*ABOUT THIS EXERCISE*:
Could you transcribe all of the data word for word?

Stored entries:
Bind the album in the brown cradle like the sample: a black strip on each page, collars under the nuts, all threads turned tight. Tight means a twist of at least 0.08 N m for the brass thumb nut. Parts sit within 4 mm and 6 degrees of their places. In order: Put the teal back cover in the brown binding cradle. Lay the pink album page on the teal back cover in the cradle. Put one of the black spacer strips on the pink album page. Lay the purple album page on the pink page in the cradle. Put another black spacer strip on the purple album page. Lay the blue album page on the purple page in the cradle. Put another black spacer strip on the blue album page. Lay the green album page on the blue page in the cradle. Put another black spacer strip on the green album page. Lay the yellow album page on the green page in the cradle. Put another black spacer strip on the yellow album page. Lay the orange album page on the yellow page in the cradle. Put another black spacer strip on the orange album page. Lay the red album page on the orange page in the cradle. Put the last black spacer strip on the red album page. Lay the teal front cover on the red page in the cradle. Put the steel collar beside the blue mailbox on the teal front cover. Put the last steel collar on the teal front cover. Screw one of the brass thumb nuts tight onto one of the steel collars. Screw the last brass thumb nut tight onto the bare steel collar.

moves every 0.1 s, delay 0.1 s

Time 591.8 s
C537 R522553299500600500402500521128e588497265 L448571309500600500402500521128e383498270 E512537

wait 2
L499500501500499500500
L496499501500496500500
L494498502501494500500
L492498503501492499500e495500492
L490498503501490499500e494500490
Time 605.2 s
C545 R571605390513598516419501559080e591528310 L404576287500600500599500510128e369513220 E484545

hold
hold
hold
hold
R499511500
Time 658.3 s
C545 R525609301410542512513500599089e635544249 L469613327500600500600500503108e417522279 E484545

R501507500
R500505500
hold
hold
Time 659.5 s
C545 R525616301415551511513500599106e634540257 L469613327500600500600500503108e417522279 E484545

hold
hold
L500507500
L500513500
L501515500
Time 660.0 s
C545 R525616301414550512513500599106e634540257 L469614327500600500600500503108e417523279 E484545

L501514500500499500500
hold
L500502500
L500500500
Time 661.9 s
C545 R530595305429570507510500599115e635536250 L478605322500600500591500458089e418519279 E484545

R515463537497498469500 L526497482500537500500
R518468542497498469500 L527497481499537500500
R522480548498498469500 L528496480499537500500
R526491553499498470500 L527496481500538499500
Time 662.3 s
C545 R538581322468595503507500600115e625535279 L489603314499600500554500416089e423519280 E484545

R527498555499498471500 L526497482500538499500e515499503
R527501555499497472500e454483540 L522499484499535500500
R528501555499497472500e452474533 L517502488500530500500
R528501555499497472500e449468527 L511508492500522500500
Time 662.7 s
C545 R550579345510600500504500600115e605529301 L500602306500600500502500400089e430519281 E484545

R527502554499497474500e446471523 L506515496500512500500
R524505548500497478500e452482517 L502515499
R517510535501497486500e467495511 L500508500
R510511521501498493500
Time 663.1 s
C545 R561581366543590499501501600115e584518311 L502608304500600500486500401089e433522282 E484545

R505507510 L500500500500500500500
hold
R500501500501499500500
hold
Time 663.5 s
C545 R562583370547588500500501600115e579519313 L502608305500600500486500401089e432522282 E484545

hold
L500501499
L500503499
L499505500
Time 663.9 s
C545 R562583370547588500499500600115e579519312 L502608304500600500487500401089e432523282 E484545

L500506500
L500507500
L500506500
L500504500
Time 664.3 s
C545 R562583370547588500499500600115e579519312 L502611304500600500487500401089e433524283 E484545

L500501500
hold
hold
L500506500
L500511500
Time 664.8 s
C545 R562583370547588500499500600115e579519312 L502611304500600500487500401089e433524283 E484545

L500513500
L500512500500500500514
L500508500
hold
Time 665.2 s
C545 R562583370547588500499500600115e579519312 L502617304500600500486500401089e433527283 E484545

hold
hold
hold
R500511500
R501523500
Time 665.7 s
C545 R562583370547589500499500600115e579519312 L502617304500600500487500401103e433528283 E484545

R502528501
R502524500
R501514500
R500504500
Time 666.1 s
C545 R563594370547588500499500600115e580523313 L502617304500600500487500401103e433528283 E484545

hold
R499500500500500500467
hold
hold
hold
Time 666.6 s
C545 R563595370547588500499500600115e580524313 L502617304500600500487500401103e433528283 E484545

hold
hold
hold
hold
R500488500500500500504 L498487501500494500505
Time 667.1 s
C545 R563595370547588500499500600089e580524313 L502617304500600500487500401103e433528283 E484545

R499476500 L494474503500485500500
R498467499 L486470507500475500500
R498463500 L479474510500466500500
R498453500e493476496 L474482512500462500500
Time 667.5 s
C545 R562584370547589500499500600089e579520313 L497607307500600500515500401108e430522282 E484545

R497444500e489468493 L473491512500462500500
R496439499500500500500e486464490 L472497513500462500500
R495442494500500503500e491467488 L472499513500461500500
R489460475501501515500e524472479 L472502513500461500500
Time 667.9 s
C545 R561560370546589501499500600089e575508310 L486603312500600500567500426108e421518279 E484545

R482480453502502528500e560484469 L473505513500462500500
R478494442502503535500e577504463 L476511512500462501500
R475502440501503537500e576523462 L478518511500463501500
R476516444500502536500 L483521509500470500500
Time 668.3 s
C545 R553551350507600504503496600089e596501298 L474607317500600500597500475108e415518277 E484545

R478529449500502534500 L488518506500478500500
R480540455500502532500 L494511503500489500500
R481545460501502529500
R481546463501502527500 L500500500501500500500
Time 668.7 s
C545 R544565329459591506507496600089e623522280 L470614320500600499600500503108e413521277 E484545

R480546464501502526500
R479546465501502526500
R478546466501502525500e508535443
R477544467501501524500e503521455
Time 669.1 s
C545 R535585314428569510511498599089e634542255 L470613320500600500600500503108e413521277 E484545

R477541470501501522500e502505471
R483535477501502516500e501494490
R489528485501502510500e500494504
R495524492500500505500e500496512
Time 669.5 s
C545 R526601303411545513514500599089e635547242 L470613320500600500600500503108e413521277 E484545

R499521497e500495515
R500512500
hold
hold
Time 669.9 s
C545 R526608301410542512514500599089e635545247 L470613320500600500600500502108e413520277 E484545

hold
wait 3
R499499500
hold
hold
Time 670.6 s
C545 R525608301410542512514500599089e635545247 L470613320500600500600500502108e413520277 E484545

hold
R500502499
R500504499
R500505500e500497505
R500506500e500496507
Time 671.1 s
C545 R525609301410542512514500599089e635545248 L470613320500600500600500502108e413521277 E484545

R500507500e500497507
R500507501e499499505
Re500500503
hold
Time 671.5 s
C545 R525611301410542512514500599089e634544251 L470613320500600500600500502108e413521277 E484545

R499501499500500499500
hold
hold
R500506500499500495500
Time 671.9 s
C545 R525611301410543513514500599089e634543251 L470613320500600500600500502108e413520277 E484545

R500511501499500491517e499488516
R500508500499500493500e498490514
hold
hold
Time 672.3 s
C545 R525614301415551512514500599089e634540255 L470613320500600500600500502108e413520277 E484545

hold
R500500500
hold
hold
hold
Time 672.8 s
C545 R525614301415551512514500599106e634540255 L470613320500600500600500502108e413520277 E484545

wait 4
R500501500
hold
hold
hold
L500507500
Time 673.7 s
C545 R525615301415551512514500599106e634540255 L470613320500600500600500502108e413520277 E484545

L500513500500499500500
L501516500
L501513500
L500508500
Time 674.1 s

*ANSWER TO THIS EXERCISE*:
Bind the album in the brown cradle like the sample: a black strip on each page, collars under the nuts, all threads turned tight. Tight means a twist of at least 0.08 N m for the brass thumb nut. Parts sit within 4 mm and 6 degrees of their places. In order: Put the teal back cover in the brown binding cradle. Lay the pink album page on the teal back cover in the cradle. Put one of the black spacer strips on the pink album page. Lay the purple album page on the pink page in the cradle. Put another black spacer strip on the purple album page. Lay the blue album page on the purple page in the cradle. Put another black spacer strip on the blue album page. Lay the green album page on the blue page in the cradle. Put another black spacer strip on the green album page. Lay the yellow album page on the green page in the cradle. Put another black spacer strip on the yellow album page. Lay the orange album page on the yellow page in the cradle. Put another black spacer strip on the orange album page. Lay the red album page on the orange page in the cradle. Put the last black spacer strip on the red album page. Lay the teal front cover on the red page in the cradle. Put the steel collar beside the blue mailbox on the teal front cover. Put the last steel collar on the teal front cover. Screw one of the brass thumb nuts tight onto one of the steel collars. Screw the last brass thumb nut tight onto the bare steel collar.

moves every 0.1 s, delay 0.1 s

Time 591.8 s
C537 R522553299500600500402500521128e588497265 L448571309500600500402500521128e383498270 E512537

wait 2
L499500501500499500500
L496499501500496500500
L494498502501494500500
L492498503501492499500e495500492
L490498503501490499500e494500490
Time 605.2 s
C545 R571605390513598516419501559080e591528310 L404576287500600500599500510128e369513220 E484545

hold
hold
hold
hold
R499511500
Time 658.3 s
C545 R525609301410542512513500599089e635544249 L469613327500600500600500503108e417522279 E484545

R501507500
R500505500
hold
hold
Time 659.5 s
C545 R525616301415551511513500599106e634540257 L469613327500600500600500503108e417522279 E484545

hold
hold
L500507500
L500513500
L501515500
Time 660.0 s
C545 R525616301414550512513500599106e634540257 L469614327500600500600500503108e417523279 E484545

L501514500500499500500
hold
L500502500
L500500500
Time 661.9 s
C545 R530595305429570507510500599115e635536250 L478605322500600500591500458089e418519279 E484545

R515463537497498469500 L526497482500537500500
R518468542497498469500 L527497481499537500500
R522480548498498469500 L528496480499537500500
R526491553499498470500 L527496481500538499500
Time 662.3 s
C545 R538581322468595503507500600115e625535279 L489603314499600500554500416089e423519280 E484545

R527498555499498471500 L526497482500538499500e515499503
R527501555499497472500e454483540 L522499484499535500500
R528501555499497472500e452474533 L517502488500530500500
R528501555499497472500e449468527 L511508492500522500500
Time 662.7 s
C545 R550579345510600500504500600115e605529301 L500602306500600500502500400089e430519281 E484545

R527502554499497474500e446471523 L506515496500512500500
R524505548500497478500e452482517 L502515499
R517510535501497486500e467495511 L500508500
R510511521501498493500
Time 663.1 s
C545 R561581366543590499501501600115e584518311 L502608304500600500486500401089e433522282 E484545

R505507510 L500500500500500500500
hold
R500501500501499500500
hold
Time 663.5 s
C545 R562583370547588500500501600115e579519313 L502608305500600500486500401089e432522282 E484545

hold
L500501499
L500503499
L499505500
Time 663.9 s
C545 R562583370547588500499500600115e579519312 L502608304500600500487500401089e432523282 E484545

L500506500
L500507500
L500506500
L500504500
Time 664.3 s
C545 R562583370547588500499500600115e579519312 L502611304500600500487500401089e433524283 E484545

L500501500
hold
hold
L500506500
L500511500
Time 664.8 s
C545 R562583370547588500499500600115e579519312 L502611304500600500487500401089e433524283 E484545

L500513500
L500512500500500500514
L500508500
hold
Time 665.2 s
C545 R562583370547588500499500600115e579519312 L502617304500600500486500401089e433527283 E484545

hold
hold
hold
R500511500
R501523500
Time 665.7 s
C545 R562583370547589500499500600115e579519312 L502617304500600500487500401103e433528283 E484545

R502528501
R502524500
R501514500
R500504500
Time 666.1 s
C545 R563594370547588500499500600115e580523313 L502617304500600500487500401103e433528283 E484545

hold
R499500500500500500467
hold
hold
hold
Time 666.6 s
C545 R563595370547588500499500600115e580524313 L502617304500600500487500401103e433528283 E484545

hold
hold
hold
hold
R500488500500500500504 L498487501500494500505
Time 667.1 s
C545 R563595370547588500499500600089e580524313 L502617304500600500487500401103e433528283 E484545

R499476500 L494474503500485500500
R498467499 L486470507500475500500
R498463500 L479474510500466500500
R498453500e493476496 L474482512500462500500
Time 667.5 s
C545 R562584370547589500499500600089e579520313 L497607307500600500515500401108e430522282 E484545

R497444500e489468493 L473491512500462500500
R496439499500500500500e486464490 L472497513500462500500
R495442494500500503500e491467488 L472499513500461500500
R489460475501501515500e524472479 L472502513500461500500
Time 667.9 s
C545 R561560370546589501499500600089e575508310 L486603312500600500567500426108e421518279 E484545

R482480453502502528500e560484469 L473505513500462500500
R478494442502503535500e577504463 L476511512500462501500
R475502440501503537500e576523462 L478518511500463501500
R476516444500502536500 L483521509500470500500
Time 668.3 s
C545 R553551350507600504503496600089e596501298 L474607317500600500597500475108e415518277 E484545

R478529449500502534500 L488518506500478500500
R480540455500502532500 L494511503500489500500
R481545460501502529500
R481546463501502527500 L500500500501500500500
Time 668.7 s
C545 R544565329459591506507496600089e623522280 L470614320500600499600500503108e413521277 E484545

R480546464501502526500
R479546465501502526500
R478546466501502525500e508535443
R477544467501501524500e503521455
Time 669.1 s
C545 R535585314428569510511498599089e634542255 L470613320500600500600500503108e413521277 E484545

R477541470501501522500e502505471
R483535477501502516500e501494490
R489528485501502510500e500494504
R495524492500500505500e500496512
Time 669.5 s
C545 R526601303411545513514500599089e635547242 L470613320500600500600500503108e413521277 E484545

R499521497e500495515
R500512500
hold
hold
Time 669.9 s
C545 R526608301410542512514500599089e635545247 L470613320500600500600500502108e413520277 E484545

hold
wait 3
R499499500
hold
hold
Time 670.6 s
C545 R525608301410542512514500599089e635545247 L470613320500600500600500502108e413520277 E484545

hold
R500502499
R500504499
R500505500e500497505
R500506500e500496507
Time 671.1 s
C545 R525609301410542512514500599089e635545248 L470613320500600500600500502108e413521277 E484545

R500507500e500497507
R500507501e499499505
Re500500503
hold
Time 671.5 s
C545 R525611301410542512514500599089e634544251 L470613320500600500600500502108e413521277 E484545

R499501499500500499500
hold
hold
R500506500499500495500
Time 671.9 s
C545 R525611301410543513514500599089e634543251 L470613320500600500600500502108e413520277 E484545

R500511501499500491517e499488516
R500508500499500493500e498490514
hold
hold
Time 672.3 s
C545 R525614301415551512514500599089e634540255 L470613320500600500600500502108e413520277 E484545

hold
R500500500
hold
hold
hold
Time 672.8 s
C545 R525614301415551512514500599106e634540255 L470613320500600500600500502108e413520277 E484545

wait 4
R500501500
hold
hold
hold
L500507500
Time 673.7 s
C545 R525615301415551512514500599106e634540255 L470613320500600500600500502108e413520277 E484545

L500513500500499500500
L501516500
L501513500
L500508500
Time 674.1 s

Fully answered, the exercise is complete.